Entonces: ¿Adónde vas Europa? Quo vadis Europa? Esta pregunta se la ponen hoy , con profunda inquietud, muchos ciudadanos europeos. Nos la ponemos también nosotros al final de este Congreso. Y la ponemos aquí, en España, de dónde en el ya lejano 1982 partió aquel grito profético de Juan Pablo II: «Yo Obispo de Roma y Pastor de la Iglesia universal, desde Santiago de Compostela, grito con amor a ti, antigua Europa: ¡Renueva tus raíces! Vuelve a vivir los valores auténticos que han hecho gloriosa tu historia y fecunda tu presencia en los otros continentes [...]. Tú puedes ser aún faro de civilización y estímulo de progreso para el mundo. Los otros continentes te miran y esperan de ti la respuesta que Santiago le dio a Cristo: “Lo puedo”»[4]. Y, veinte años después, concluido el proceso de cambios radicales desencadenados en Europa por el derrumbamiento de los regímenes comunistas, el Papa —gran profeta de esperanza— no se cansa de repetir: «Europa, que estás comenzando el tercer milenio, “vuelve a encontrarte. Sé tú misma. Descubre tus orígenes. Aviva tus raíces” [...] ¡No temas! El Evangelio no está contra ti, sino a tu favor [...]. ¡Ten confianza! En el Evangelio, que es Jesús, encontrarás la esperanza firme y duradera a la que aspiras [...]. ¡Ten seguridad! ¡El Evangelio de la esperanza no defrauda!»[5]. Nace de aquí el motivo que tanto preocupa al Papa y a toda la Iglesia por la omisión de esa referencia a las raíces cristianas en el Tratado constitucional europeo, firmado en Roma el 29 de octubre pasado, porque: «¡Una sociedad que olvida su pasado está expuesta al riesgo de no ser capaz de afrontar su presente y, peor aún, de llegar a ser víctima de su futuro!»[6].
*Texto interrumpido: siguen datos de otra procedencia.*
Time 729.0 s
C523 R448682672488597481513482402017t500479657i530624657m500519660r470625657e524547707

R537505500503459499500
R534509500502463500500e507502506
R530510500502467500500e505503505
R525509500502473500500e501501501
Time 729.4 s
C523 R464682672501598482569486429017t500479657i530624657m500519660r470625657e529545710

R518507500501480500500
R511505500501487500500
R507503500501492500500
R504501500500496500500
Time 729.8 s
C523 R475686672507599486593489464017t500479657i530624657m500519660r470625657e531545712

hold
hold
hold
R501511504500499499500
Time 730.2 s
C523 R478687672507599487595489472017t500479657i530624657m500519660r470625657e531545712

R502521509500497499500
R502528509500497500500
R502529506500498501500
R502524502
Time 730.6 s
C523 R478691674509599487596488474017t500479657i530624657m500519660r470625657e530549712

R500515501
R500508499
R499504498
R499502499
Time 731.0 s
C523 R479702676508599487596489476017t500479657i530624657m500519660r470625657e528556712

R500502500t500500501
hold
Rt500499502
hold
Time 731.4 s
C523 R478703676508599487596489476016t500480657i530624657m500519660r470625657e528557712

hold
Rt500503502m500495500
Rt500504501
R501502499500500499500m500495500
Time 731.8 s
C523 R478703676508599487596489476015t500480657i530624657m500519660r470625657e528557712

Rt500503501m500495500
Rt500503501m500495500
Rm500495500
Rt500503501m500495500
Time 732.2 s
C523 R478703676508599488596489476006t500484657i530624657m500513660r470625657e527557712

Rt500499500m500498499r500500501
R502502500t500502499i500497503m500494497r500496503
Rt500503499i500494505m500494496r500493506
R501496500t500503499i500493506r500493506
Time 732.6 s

Al finalizar los trabajos del Congreso del apostolado de los laicos, el horizonte que se abre ante vosotros es precisamente éste: Europa como tierra de misión. La nueva evangelización de nuestro continente es una tarea urgente, que debe correr a cargo de los mismos cristianos europeos. Cada uno de ellos debe sentirse interpelado hic et nunc, aquí y ahora. El dramatismo de los tiempos, debe hacer subir a los labios de cada uno las palabras del viejo proverbio: «¿Si yo no, quién en mi lugar? ¿Si ahora no, cuándo?» Escribe el Papa en la Christifideles laici: «Nuevas situaciones, tanto eclesiales, como sociales, económicas, políticas y culturales, reclaman hoy, con fuerza muy particular, la acción de los fieles laicos. Si el no comprometerse ha sido siempre algo inaceptable, el tiempo presente lo hace aún más culpable. A nadie le es lícito permanecer ocioso»[7].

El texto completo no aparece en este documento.